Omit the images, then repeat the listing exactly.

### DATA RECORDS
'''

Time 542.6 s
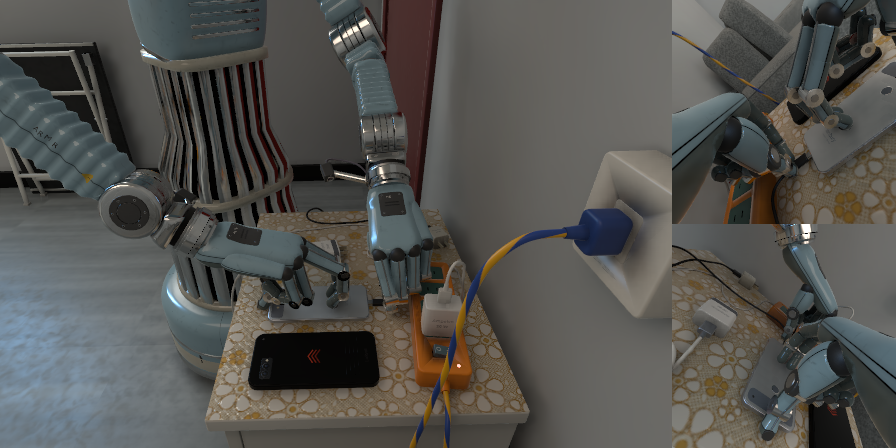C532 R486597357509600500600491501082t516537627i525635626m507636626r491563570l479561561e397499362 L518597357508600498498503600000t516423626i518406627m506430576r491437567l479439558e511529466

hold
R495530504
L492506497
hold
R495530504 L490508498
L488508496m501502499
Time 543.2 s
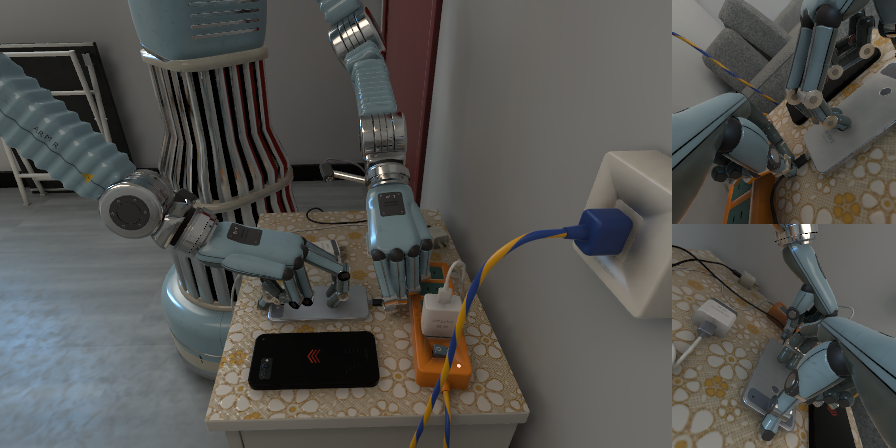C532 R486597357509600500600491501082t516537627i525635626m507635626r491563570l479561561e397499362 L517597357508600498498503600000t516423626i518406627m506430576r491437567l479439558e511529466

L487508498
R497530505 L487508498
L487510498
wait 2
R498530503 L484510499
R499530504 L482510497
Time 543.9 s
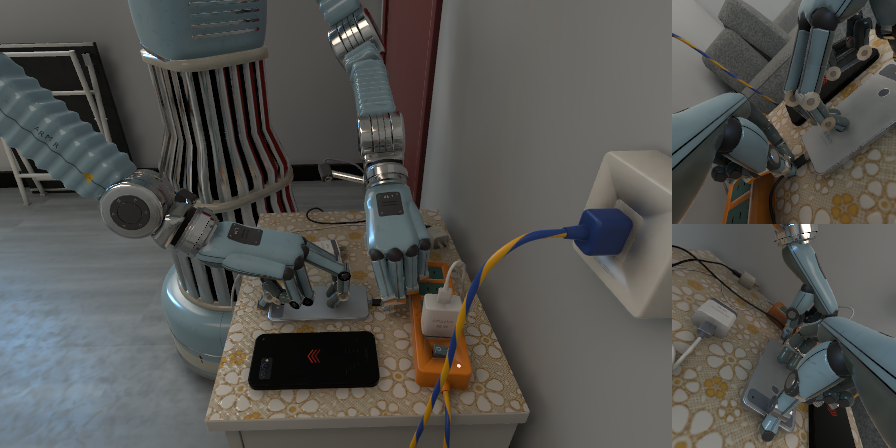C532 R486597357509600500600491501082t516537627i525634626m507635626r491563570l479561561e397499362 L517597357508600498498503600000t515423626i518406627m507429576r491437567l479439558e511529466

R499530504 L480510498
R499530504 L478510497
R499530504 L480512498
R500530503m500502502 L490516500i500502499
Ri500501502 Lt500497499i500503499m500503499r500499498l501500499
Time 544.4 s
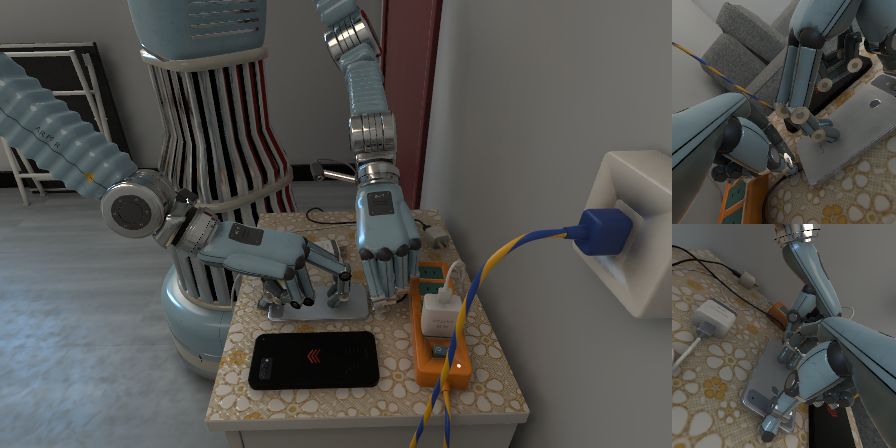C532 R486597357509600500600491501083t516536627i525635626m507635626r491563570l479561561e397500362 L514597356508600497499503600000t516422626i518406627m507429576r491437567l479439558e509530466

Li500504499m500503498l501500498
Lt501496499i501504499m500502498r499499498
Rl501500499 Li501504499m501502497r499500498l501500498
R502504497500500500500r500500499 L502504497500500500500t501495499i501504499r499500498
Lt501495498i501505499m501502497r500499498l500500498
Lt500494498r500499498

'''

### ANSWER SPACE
Time 542.6 s
C532 R486597357509600500600491501082t516537627i525635626m507636626r491563570l479561561e397499362 L518597357508600498498503600000t516423626i518406627m506430576r491437567l479439558e511529466

hold
R495530504
L492506497
hold
R495530504 L490508498
L488508496m501502499
Time 543.2 s
C532 R486597357509600500600491501082t516537627i525635626m507635626r491563570l479561561e397499362 L517597357508600498498503600000t516423626i518406627m506430576r491437567l479439558e511529466

L487508498
R497530505 L487508498
L487510498
wait 2
R498530503 L484510499
R499530504 L482510497
Time 543.9 s
C532 R486597357509600500600491501082t516537627i525634626m507635626r491563570l479561561e397499362 L517597357508600498498503600000t515423626i518406627m507429576r491437567l479439558e511529466

R499530504 L480510498
R499530504 L478510497
R499530504 L480512498
R500530503m500502502 L490516500i500502499
Ri500501502 Lt500497499i500503499m500503499r500499498l501500499
Time 544.4 s
C532 R486597357509600500600491501083t516536627i525635626m507635626r491563570l479561561e397500362 L514597356508600497499503600000t516422626i518406627m507429576r491437567l479439558e509530466

Li500504499m500503498l501500498
Lt501496499i501504499m500502498r499499498
Rl501500499 Li501504499m501502497r499500498l501500498
R502504497500500500500r500500499 L502504497500500500500t501495499i501504499r499500498
Lt501495498i501505499m501502497r500499498l500500498
Lt500494498r500499498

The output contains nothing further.